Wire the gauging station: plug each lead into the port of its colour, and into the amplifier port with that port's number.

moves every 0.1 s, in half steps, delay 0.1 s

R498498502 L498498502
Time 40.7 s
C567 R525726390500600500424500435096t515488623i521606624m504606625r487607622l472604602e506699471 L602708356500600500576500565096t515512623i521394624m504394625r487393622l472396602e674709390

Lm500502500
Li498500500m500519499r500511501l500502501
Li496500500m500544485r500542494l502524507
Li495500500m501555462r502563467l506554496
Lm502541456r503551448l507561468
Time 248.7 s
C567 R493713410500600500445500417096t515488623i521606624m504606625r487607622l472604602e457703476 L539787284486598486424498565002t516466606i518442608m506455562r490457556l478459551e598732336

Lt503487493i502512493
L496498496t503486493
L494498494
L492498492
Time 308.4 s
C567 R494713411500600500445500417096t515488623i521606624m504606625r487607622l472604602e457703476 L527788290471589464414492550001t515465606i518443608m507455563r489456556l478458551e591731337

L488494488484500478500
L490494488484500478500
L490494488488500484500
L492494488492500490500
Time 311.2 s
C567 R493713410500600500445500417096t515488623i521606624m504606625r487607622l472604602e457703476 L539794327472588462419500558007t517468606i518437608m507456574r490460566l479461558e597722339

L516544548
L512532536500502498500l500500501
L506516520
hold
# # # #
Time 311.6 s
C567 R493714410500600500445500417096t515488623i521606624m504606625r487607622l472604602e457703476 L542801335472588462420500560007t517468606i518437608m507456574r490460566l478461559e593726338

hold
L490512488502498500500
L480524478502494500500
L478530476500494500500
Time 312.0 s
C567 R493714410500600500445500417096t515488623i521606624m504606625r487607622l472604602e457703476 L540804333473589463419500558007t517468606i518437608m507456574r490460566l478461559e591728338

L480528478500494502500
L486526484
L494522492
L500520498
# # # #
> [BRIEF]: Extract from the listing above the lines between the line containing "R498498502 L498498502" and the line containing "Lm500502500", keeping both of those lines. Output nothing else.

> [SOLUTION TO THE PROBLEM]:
R498498502 L498498502
Time 40.7 s
C567 R525726390500600500424500435096t515488623i521606624m504606625r487607622l472604602e506699471 L602708356500600500576500565096t515512623i521394624m504394625r487393622l472396602e674709390

Lm500502500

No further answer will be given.